The insurers offer various types of coverage in case the car faces an accident. While insuring a car, it is mandatory for the car owners to pay a certain amount of liability coverage premium. During an accident, liability coverage may help the owner pay money for the treatment of the injured person. If the car owner mistakenly causes damage to some other’s property, the liability coverage comes as a rescue here as well.

Furthermore, it is legally mandatory for the car owners to have insurance coverage for their respective cars. Similarly, there are other insurance coverages for collision, damage due to natural calamities, theft, damage due to man-made disasters,treatment and medical assistance coverage etc.

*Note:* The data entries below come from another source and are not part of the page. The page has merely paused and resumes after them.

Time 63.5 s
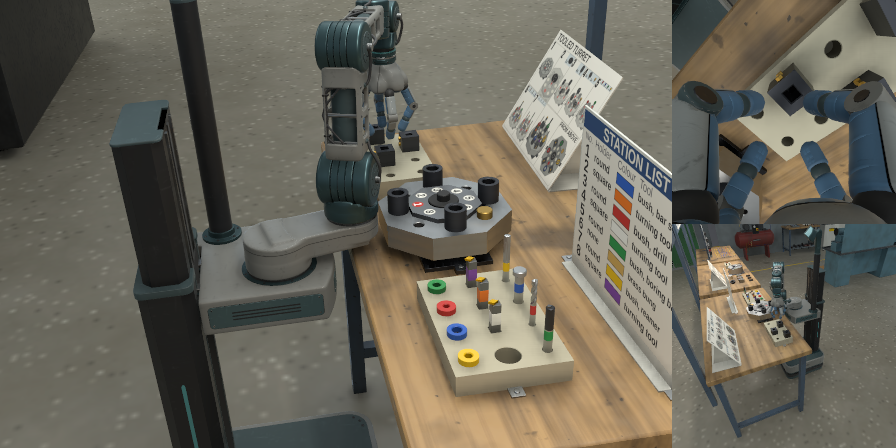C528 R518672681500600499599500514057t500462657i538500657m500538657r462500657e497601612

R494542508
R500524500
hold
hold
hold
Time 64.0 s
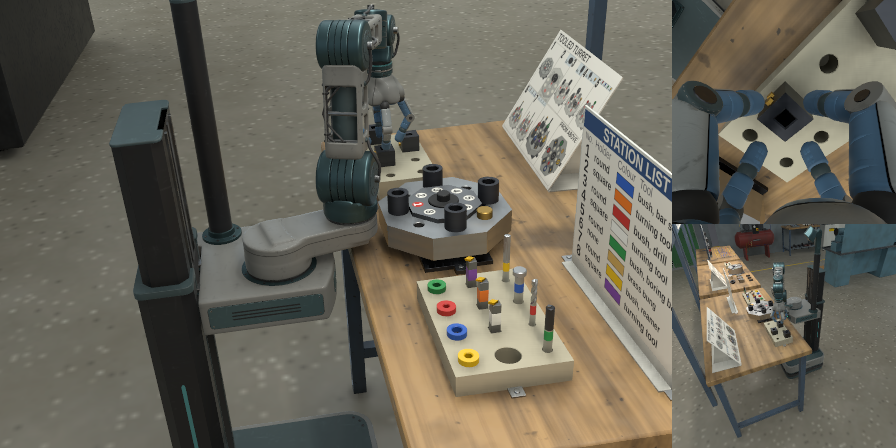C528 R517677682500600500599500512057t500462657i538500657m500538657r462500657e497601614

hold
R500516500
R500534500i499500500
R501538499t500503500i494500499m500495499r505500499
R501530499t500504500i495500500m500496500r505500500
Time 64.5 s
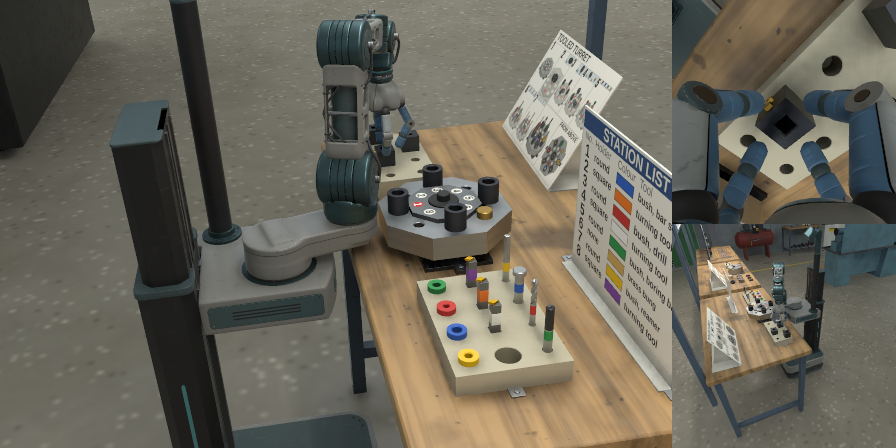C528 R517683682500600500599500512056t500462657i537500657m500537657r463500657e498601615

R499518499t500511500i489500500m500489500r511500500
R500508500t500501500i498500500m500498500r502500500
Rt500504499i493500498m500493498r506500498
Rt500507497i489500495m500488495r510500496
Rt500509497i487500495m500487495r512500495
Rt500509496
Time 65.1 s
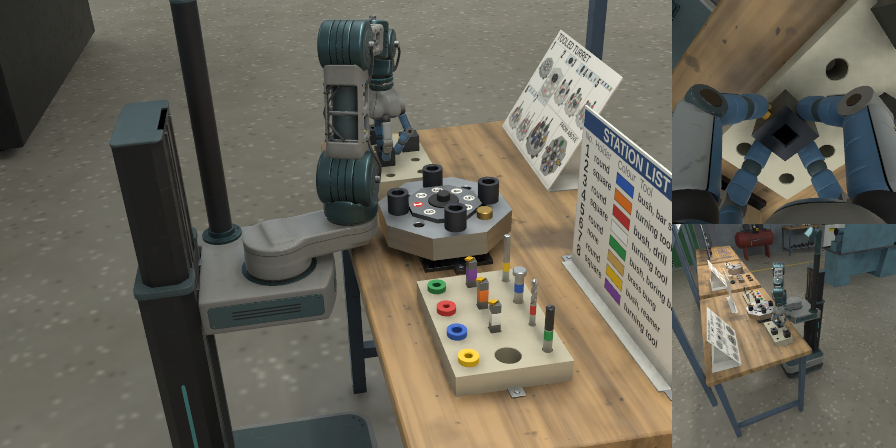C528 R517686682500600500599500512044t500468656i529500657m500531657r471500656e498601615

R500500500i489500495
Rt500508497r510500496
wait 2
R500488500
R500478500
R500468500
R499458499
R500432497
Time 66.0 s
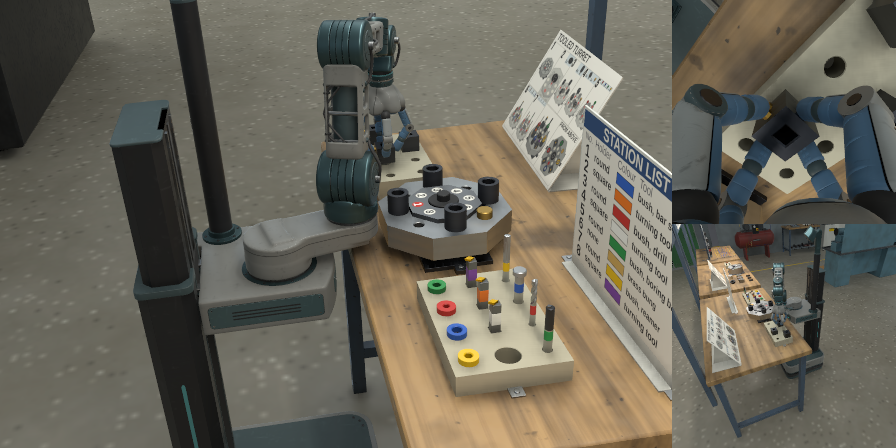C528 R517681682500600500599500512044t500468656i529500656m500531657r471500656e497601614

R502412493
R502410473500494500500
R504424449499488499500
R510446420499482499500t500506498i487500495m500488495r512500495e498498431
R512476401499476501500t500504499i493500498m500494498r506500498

Advantages of buying car insurance online

Car insurance is always beneficial against theft or damage, but finding out the best deals and comparing it is basically a very tiring job. So the best method is to compare them online. It’s a hassle-free process. Comparing and choosing the best provider is easy and can be done with a few clicks.

future of car insurance

What is the future of car insurance online in 2018?

In today’s lifestyle technology plays a pivotal role and new generation cars are very sophisticated and have numerous updated features. For that reason only, customers look for lucrative offers. Expectations have accelerated a lot in today’s scenario. With the ever-changing requirements; the customers expect better profits and lower expenses.

Accidents are not desirable but many of us face this unpredictable situation, and that is why insurance is necessary.

Since 2017, the insurance rate and the renewal rates are falling subsequently. This is happening because of huge competition among the car insurance companies and also for the elevation of online buying. Expect this trend to grow further in 2018. Just make sure to compare all the available car insurance plans online in order to fetch the best deal.